I wish I could be like that as I think it could make life simpler, and it would make finding a partner simpler too – for as I said those are the values of the majority. I do still very much want a partner – I do not enjoy being alone so much these days as I did when I was younger. I want to share the journey with a significant other. But I can’t twist myself into the mold of most of society.
P didn’t give a toss about society’s expectations. He valued the creative life and giving something back to the world as he had so much himself. He thought deeply about things and looked at the whole rather than the parts. He wouldn’t vote for a political party because it gave him the best deal – he voted for the party that gave the community the best deal. He had a real social conscience. And he challenged and fought the status quo.
He and I shared those values. That is not to say the he was perfect. In many ways JB is a much better, kinder, more compassionate man. And I am still besotted with JB, yet I can see beyond that to our basically different outlooks on life. I’ve never seen this relationship as having long term potential. JB gets quite vehement that whatever happens we need to stay friends for life – he says he needs me in his life and I can’t just disappear after a year or two. I have told him there are no guarantees in life and I can’t promise we’ll stay friends. He is not used to short term; he is used to stability and permanence. That is what his life has given him up until he met me. I’m the opposite having never had any sort of stability or permanence in any area of my life.
Anyway, today I am thinking about my future. I am thinking about what it is that I need to be doing with my life. It comes back again and again to the film making and multimedia. It comes back to management. It comes back to creativity. It comes back to education. Funnily enough, they are all things that JB can or could do easily but he doesn’t really have an interest I don’t think. He doesn’t have that calling, from the heart, to do something along these lines. But I want to find a partner that I can work with or who at least supports what I am doing whilst doing his own thing to give back to the world. It is not P for sure. It is unlikely to be JB unless he undergoes a shift in focus (which is not what I am trying to do by being with him).
Talking to my single female friends, they mostly all want partners yet at the same time they all basically like living on their own and having their own space. I used to be like that but I am now not enjoying living alone. My emotional need these days is to have someone to share my life with. It doesn’t necessarily mean living together in the same house – but I need someone who is there for me (and me for him) at any time and who I can expect to share time with – with no competing priorities. I still want to be someone’s number 1.
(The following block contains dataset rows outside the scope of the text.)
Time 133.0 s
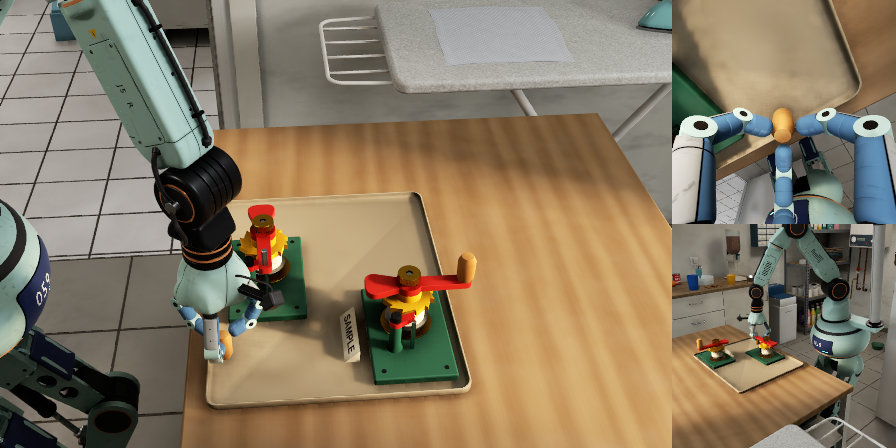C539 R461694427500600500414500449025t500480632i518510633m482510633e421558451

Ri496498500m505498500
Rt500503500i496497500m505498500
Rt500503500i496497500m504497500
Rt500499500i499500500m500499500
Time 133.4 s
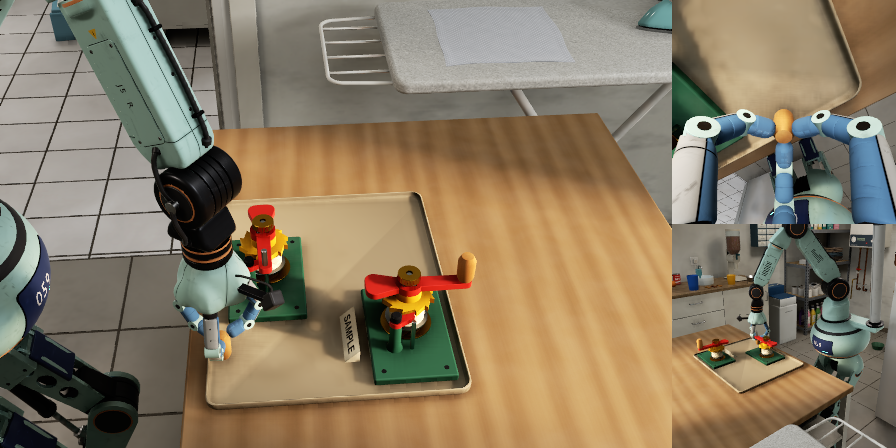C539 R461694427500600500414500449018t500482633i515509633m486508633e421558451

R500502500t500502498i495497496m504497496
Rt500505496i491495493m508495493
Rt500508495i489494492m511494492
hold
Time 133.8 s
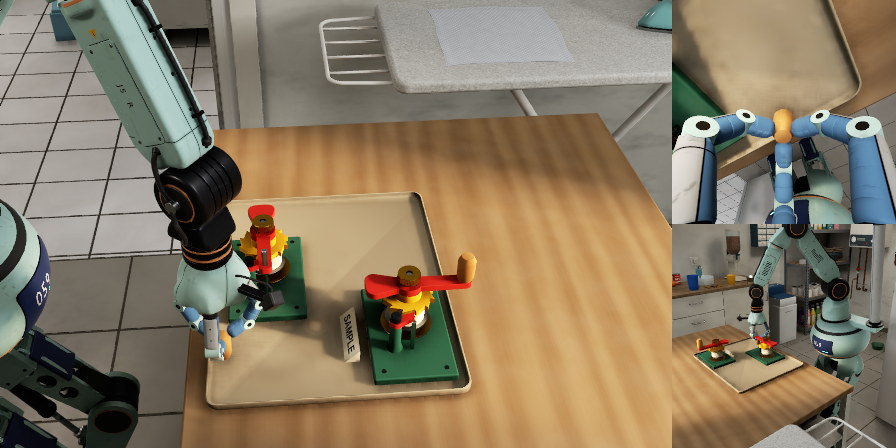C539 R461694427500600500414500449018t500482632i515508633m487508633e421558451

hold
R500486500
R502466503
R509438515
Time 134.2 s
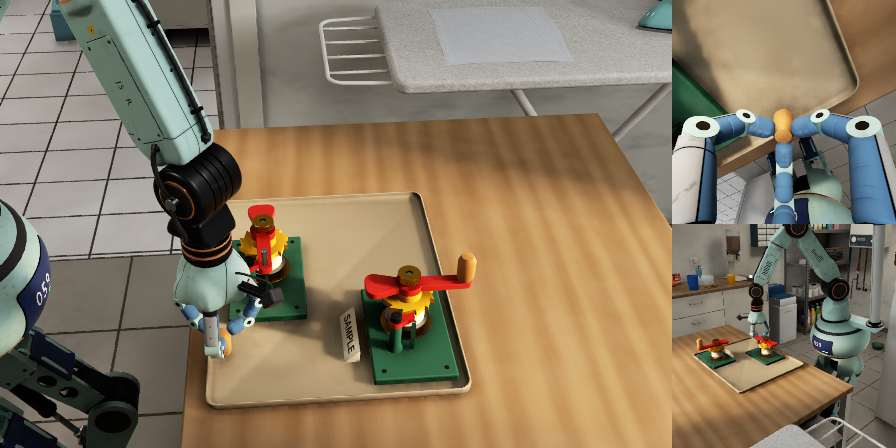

In the meantime though, I have to just keep focussed on my work; try to cultivate the multimedia as a hobby; and just enjoy the time JB and I have together and continue to learn and grow through our interactions. He is a beautiful human being who gives me so much yet I know there is a use by date on this relationship. Can’t read what that date is yet but it is there.
Today is an introspective day. I have spent a great deal of the weekend alone which is not my preference but is just my reality. I have come down to earth after a period of being on a high of one sort or another. I am not depressed, upset or devastated. No, I think I am just facing reality and trying to sit with it rather than struggle against it. Trying to tune in to the messages life is sending me. I am still a long way from what I want in life, but the journey is turning out to be a good one these days.